The below given steps will be followed to construct the required triangle.$\\$ Step I: Draw a line segment $BC $ of $7 cm.$ At point $ B,$ draw an angle of $75^o$, say $\angle XBC.$ $\\$ Step II: Cut a line segment $ BD = 13 cm$ (that is equal to $AB + AC$) from the ray $BX.$ $\\$ Step III: Join $DC$ and make an angle $DCY $ equal to $BDC.$$\\$ Step IV: Let $CY$ intersect $BX$ at $A$. $\Delta ABC$ is the required triangle.

**7** **Construct a triangle $ABC$ in which $BC = 8 cm, \angle B = 45^o$ and $AB - AC = 3.5 cm.$**

The below given steps will be followed to draw the required triangle.$\\$ Step I: Draw the line segment $BC = 8 cm$ and at point $B$, make an angle of $45^o$, say $\angle XBC.$ $\\$ Step II: Cut the line segment $BD = 3.5 cm$ (equal to $AB - AC$) on ray $BX.$ Step III: Join $DC$ and draw the perpendicular bisector $PQ $ of $ DC.$$\\$ Step IV: Let it intersect $BX$ at point $ A$. Join $AC. \Delta ABC$ is the required triangle.

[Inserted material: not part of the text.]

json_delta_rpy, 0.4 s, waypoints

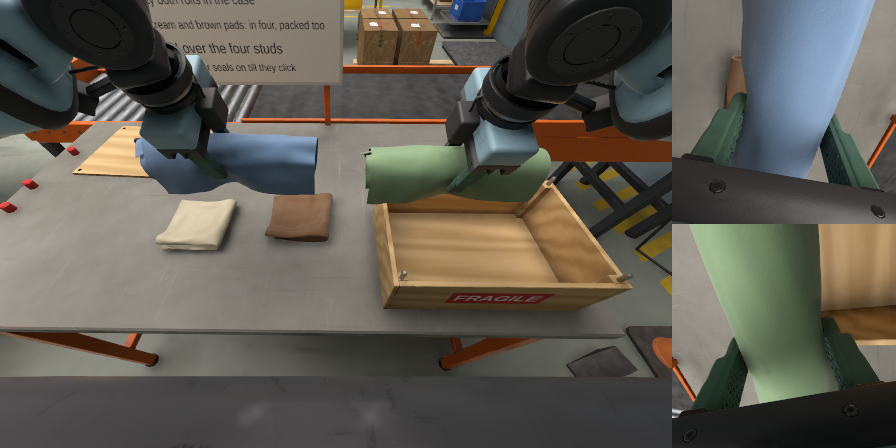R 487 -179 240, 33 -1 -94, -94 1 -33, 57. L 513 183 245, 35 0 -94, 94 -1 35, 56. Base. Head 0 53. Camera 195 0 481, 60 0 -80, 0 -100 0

**8** **Construct a triangle $PQR $ in which $QR = 6 cm, \angle Q = 60^o$ and $PR - PQ = 2 cm$**

The below given steps will be followed to construct the required triangle.$\\$ $\text{Step I:} $ Draw line segment $QR$ of $6 cm$. At point $Q$, draw an angle of $60^o$, say $\angle XQR.$$\\$ $\text{Step II:}$ Cut a line segment $QS$ of $2 cm$ from the line segment $QT $ extended in the opposite side of line segment $XQ.$ (As $PR > PQ$ and $PR - PQ = 2 cm$). Join SR.$\\$ $\text{Step III:}$ Draw perpendicular bisector $AB$ of line segment $SR$. Let it intersect $QX$ at point $P.$ Join $PQ, PR.$ $\\$ $\Delta PQR$ is the required triangle.$\\$

**9** **Construct a triangle $XYZ $ in which $\angle Y = 30^o, \angle Z = 90^o$ and $XY + YZ + ZX = 11 cm.$**

The below given steps will be followed to construct the required triangle.$\\$ $\text{Step I:}$ Draw a line segment $AB$ of $11 cm.$ $\\$ (As $XY + YZ + ZX = 11 cm$)$\\$ $\text{Step II:}$ Construct an angle, $\angle PAB,$ of $30^o$ at point $A$ and an angle, $\angle QBA,$ of $90^o $ at point $B.$ $\\$ $\text{Step III:}$ Bisect $\angle PAB$ and $\angle QBA.$ Let these bisectors intersect each other at point $X.$$\\$ $\text{Step IV:}$ Draw perpendicular bisector $ST$ of $AX$ and $UV$ of $BX.$$\\$ $\text{Step V:}$ Let $ST$ intersect $AB$ at $Y$ and $UV$ intersect $AB$ at $Z.$$\\$ Join $XY, XZ.$ $\\$ $\Delta XYZ$ is the required triangle.$\\$

**10** **Construct a right triangle whose base is $12 cm$ and sum of its hypotenuse and other side is $18 cm.$**

The below given steps will be followed to construct the required triangle.$\\$ $\text{Step I:}$ Draw line segment $AB$ of $12 cm.$ Draw a ray $AX$ making $90^o$ with $AB.$$\\$ $\text{Step II:}$ Cut a line segment $AD$ of $18 cm$ (as the sum of the other two sides is $18$) from ray $AX.$$\\$ $\text{Step III:}$ Join $DB$ and make an angle $DBY$ equal to $ADB.$$\\$ $\text{Step IV:}$ Let $BY$ intersect $ AX$ at $C.$ Join $AC, BC$.$\\$ $\Delta ABC$ is the required triangle.